12 Eylül cuntası tarafından siyasi partilerin genel merkez yöneticilerine 10 yıl, il ve ilçe yöneticilerine ise 5 yıl siyaset yasağı getirilmişti. Bu yasaklar 1987 yılında yapılan referandum sonucunda ve yalnızca 75 bin oy farkla kaldırıldı.
Recep Tayyip Erdoğan; 1998 yılında İstanbul Büyükşehir Belediye Başkanı olduğu dönemde, okuduğu bir şiir nedeniyle siyasi yasak ve hapis cezası aldı. Siyasi yasağının kaldırılması için Türkiye Büyük Millet Meclisi’ne sunulan yasa değişikliği talebinin uygulamaya girmesiyle siyasi yasağı kalktı. 26 Aralık 2002 tarihli TBMM tutanaklarına göre; dönemin Anayasa Komisyonu Başkanı Burhan Kuzu, yaptığı konuşmada muhalefete (CHP) teşekkür etti.

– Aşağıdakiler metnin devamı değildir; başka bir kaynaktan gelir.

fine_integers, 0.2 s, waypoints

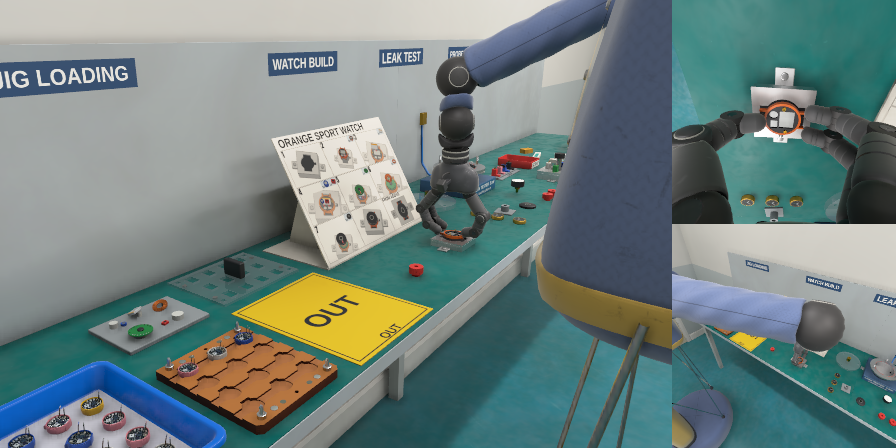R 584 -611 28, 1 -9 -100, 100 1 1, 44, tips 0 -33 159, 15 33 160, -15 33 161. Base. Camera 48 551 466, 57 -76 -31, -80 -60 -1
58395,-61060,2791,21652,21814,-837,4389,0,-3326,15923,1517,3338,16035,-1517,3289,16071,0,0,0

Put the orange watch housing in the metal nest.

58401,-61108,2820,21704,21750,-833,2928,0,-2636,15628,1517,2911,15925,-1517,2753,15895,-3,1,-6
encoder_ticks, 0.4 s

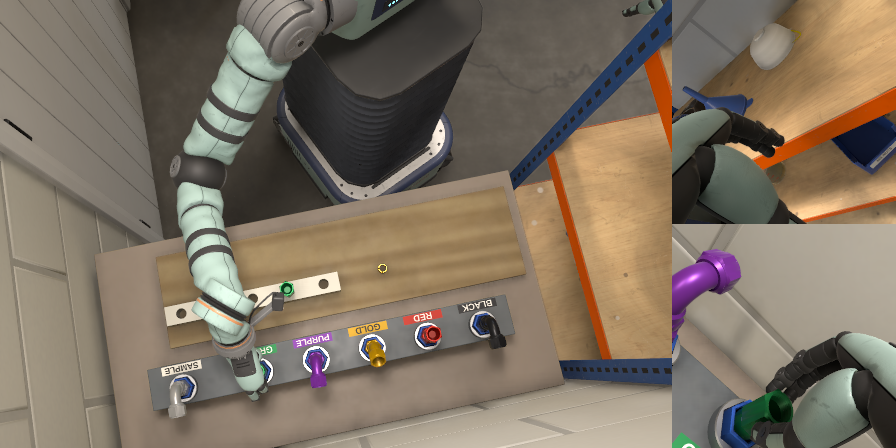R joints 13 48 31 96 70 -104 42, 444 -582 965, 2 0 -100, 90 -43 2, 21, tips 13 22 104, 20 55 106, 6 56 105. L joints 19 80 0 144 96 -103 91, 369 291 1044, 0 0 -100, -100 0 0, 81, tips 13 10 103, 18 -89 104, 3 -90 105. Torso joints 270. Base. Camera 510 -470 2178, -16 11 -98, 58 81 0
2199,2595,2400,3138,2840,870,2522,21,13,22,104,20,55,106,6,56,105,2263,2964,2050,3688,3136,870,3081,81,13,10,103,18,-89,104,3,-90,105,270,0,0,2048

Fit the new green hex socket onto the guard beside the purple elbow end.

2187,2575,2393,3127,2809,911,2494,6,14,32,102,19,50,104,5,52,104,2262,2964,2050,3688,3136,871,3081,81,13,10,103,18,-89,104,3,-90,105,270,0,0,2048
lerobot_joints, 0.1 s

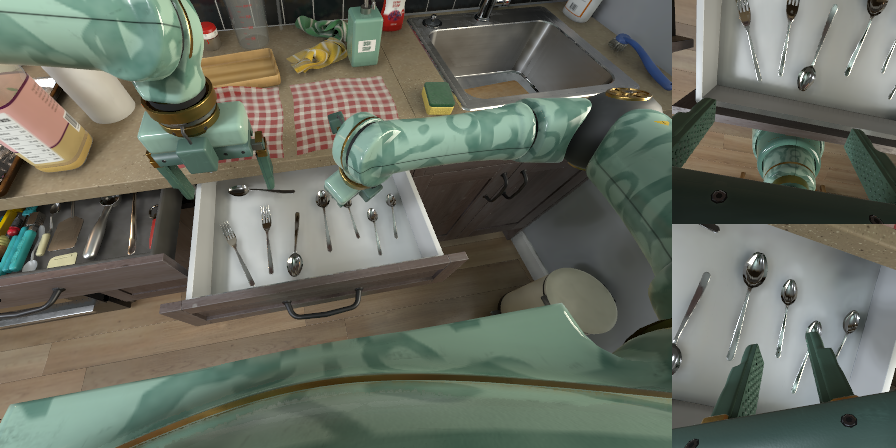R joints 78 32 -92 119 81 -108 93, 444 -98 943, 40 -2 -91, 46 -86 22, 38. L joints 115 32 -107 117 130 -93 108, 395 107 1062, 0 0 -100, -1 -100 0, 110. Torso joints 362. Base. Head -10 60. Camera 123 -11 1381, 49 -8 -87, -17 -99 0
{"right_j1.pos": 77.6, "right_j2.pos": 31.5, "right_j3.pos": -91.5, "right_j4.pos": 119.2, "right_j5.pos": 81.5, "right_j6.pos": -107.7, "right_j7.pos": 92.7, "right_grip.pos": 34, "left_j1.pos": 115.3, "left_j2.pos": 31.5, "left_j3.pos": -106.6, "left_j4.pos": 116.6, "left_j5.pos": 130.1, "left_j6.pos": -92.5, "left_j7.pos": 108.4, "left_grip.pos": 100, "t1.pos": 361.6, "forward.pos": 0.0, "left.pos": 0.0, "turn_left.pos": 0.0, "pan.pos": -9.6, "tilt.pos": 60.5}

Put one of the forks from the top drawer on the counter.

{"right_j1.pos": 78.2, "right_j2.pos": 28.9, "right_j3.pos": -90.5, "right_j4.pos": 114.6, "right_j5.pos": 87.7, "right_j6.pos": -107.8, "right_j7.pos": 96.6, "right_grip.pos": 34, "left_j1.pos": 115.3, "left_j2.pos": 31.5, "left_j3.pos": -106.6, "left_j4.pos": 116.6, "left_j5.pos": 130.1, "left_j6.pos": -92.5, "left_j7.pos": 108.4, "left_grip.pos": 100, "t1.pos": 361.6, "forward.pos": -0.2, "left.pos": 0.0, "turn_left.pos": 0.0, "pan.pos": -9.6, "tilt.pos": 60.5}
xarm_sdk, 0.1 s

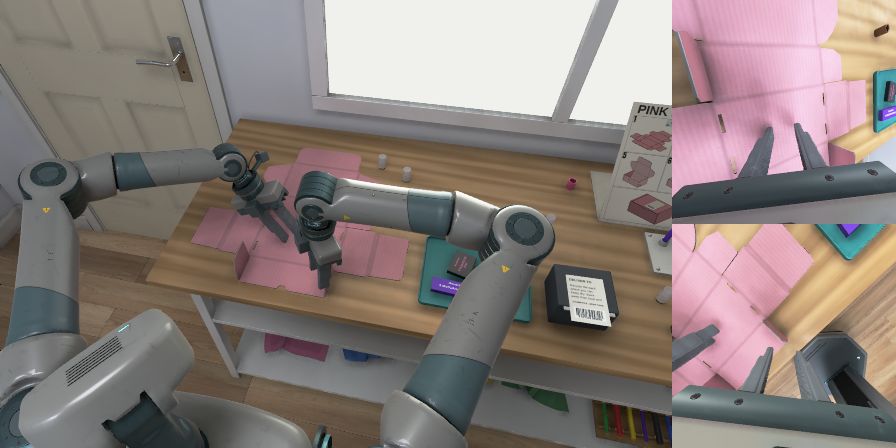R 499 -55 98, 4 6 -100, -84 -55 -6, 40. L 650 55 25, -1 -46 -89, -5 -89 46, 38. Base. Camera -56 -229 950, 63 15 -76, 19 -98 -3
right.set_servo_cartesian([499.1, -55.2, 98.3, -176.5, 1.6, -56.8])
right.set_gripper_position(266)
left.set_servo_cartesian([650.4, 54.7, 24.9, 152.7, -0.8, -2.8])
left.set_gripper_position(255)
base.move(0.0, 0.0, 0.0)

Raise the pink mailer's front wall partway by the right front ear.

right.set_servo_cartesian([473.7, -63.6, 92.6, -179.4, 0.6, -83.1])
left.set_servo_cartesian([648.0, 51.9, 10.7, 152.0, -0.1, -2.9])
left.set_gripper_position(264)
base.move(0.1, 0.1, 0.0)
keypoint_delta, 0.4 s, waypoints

İstanbul Büyükşehir Belediye Başkanı Ekrem İmamoğlu; Yüksek Seçim Kurulu (YSK) üyelerine hakaret ettiği iddiasıyla yargılandığı davada, siyasi yasak ve 2 yıl 7 ay 15 gün hapis cezası aldı. Mahkeme, İmamoğlu hakkında TCK'nın 53. maddesinin uygulanmasına da karar verdi.

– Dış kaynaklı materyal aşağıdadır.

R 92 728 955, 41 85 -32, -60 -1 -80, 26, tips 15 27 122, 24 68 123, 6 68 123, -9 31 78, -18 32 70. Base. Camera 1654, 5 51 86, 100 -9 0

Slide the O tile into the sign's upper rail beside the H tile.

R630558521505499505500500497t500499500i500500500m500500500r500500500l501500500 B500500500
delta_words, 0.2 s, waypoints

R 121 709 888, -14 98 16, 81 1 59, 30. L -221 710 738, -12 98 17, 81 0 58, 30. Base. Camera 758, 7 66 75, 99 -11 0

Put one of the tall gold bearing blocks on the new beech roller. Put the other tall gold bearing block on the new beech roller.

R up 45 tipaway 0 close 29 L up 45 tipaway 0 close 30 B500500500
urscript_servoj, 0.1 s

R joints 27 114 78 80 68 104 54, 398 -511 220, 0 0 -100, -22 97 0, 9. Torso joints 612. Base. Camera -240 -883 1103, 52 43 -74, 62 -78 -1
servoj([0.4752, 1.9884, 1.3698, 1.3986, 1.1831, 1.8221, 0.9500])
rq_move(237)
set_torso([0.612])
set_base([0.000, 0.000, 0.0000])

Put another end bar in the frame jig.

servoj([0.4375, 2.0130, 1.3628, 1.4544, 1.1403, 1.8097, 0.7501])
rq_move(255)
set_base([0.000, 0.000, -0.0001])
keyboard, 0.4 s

TCK 53. maddesinin 1. fıkrası şöyle diyor: Kişi, kasten işlemiş olduğu suçtan dolayı hapis cezasına mahkumiyetin kanuni sonucu olarak; sürekli, süreli veya geçici bir kamu görevinin üstlenilmesinden, bu kapsamda Türkiye Büyük Millet Meclisi üyeliğinden veya devlet, il, belediye, köy veya bunların denetim ve gözetimi altında bulunan kurum ve kuruluşlarca verilen, atamaya veya seçime tabi bütün memuriyet ve hizmetlerde istihdam edilmekten, seçme ve seçilme ehliyetinden ve vakıf, dernek, sendika, şirket, kooperatif ve siyasi parti tüzel kişiliklerinin yöneticisi veya denetçisi olmaktan yoksun bırakılır.

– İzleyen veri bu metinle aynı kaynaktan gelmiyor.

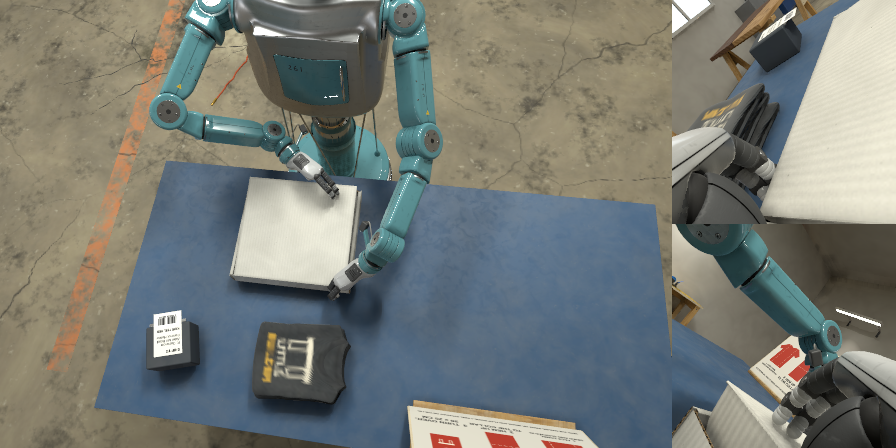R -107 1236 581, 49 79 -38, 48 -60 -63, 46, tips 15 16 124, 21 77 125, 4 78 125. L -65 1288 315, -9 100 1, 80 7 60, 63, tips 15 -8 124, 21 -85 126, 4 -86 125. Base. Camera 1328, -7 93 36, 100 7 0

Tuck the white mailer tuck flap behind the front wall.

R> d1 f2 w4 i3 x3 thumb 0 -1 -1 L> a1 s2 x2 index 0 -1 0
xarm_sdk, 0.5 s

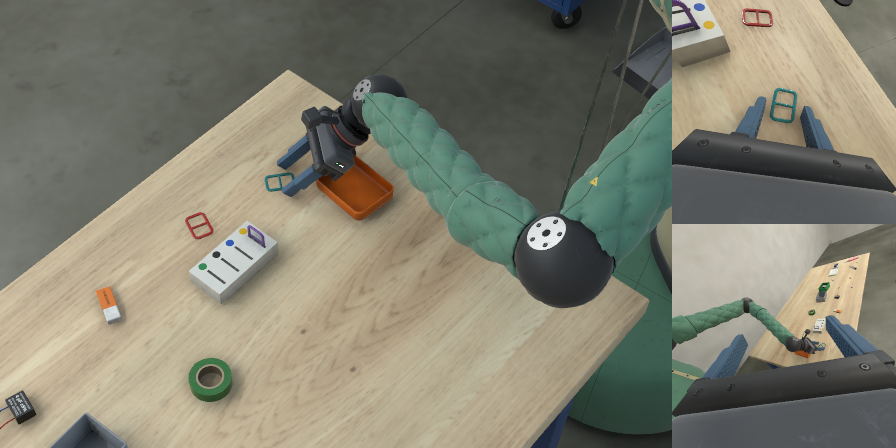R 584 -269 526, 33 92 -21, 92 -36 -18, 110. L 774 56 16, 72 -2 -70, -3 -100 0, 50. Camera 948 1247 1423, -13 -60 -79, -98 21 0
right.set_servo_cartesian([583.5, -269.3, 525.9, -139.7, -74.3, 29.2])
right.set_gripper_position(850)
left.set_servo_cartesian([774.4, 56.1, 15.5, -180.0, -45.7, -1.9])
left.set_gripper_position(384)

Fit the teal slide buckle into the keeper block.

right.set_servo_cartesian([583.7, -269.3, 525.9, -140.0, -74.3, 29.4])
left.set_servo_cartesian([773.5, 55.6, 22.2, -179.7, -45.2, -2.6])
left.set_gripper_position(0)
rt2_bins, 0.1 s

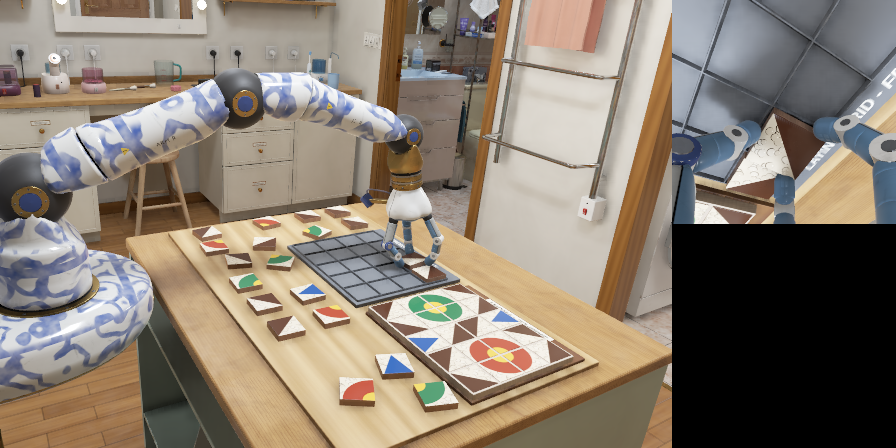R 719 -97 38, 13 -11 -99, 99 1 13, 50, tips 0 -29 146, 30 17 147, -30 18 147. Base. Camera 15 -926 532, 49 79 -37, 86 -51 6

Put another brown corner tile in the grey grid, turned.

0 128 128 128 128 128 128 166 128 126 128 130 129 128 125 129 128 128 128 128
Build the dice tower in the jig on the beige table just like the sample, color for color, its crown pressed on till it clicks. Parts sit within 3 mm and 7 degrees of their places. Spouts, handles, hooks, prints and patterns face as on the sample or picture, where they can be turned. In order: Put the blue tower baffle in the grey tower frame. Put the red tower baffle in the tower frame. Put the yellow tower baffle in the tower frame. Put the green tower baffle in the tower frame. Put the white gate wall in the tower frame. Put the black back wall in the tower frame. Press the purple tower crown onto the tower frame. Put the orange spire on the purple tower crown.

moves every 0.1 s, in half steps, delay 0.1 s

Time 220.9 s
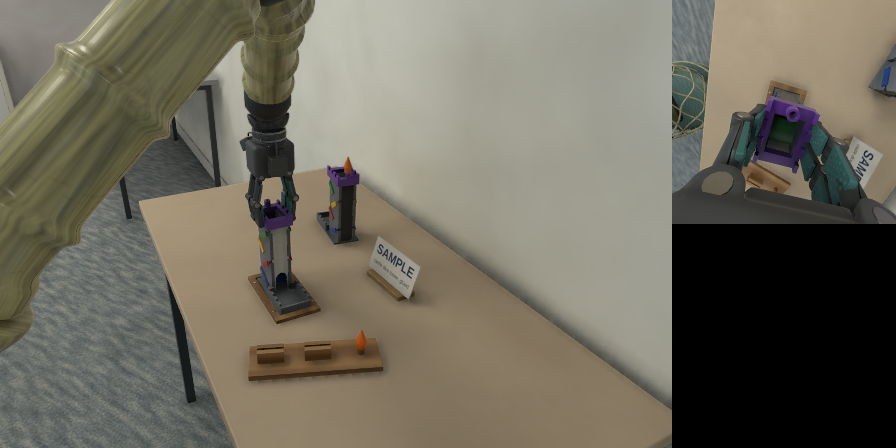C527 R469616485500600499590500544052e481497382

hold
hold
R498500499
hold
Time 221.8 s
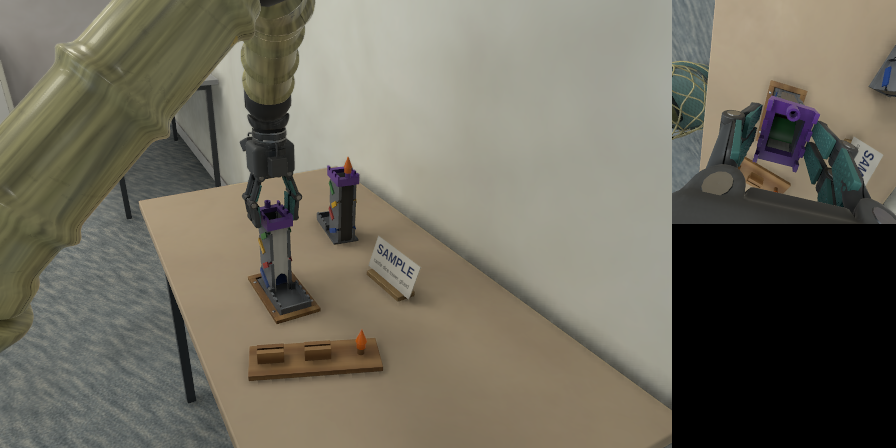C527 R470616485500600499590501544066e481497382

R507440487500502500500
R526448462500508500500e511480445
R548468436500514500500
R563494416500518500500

Siyaset yapmak meslek midir yoksa sanat mıdır? Bir sanatçı gibi yetenek gerektirdiği ve ne yazık ki meslek olarak görüldüğü bilinse de kamu görevi olması açısından siyasetçi, Madde 53’ten nasibini alıyor.
Eskiler, “hali-yüz-zihn” derlermiş yani Zihni Boş. John Locke tarafından ortaya atılan Boş Levha (tabula rasa veya tabula rosa) önermesine göre ise zaten zihnimizde doğuştan gelen bir fikir yoktur ama her sonucun bir nedeni olması ya da aynı nedenlerin aynı koşullarda aynı sonuçları vermesi de şart değildir. O halde; hukuka aykırı olduğuna inandığı bir karara itiraz etme hakkını kullanarak muradına erenler olabileceği gibi sonuç alamayanlar da olacaktır.
İyi de nereye kadar? 7’sinden 70’ine ekonomist ve siyasetçi olduğumuz ortada. Deli deliyi, imam ölüyü sever derler. Ben kendi adıma delilikten memnunum lakin delirmemek için gayret göstermeye de devam etmeli.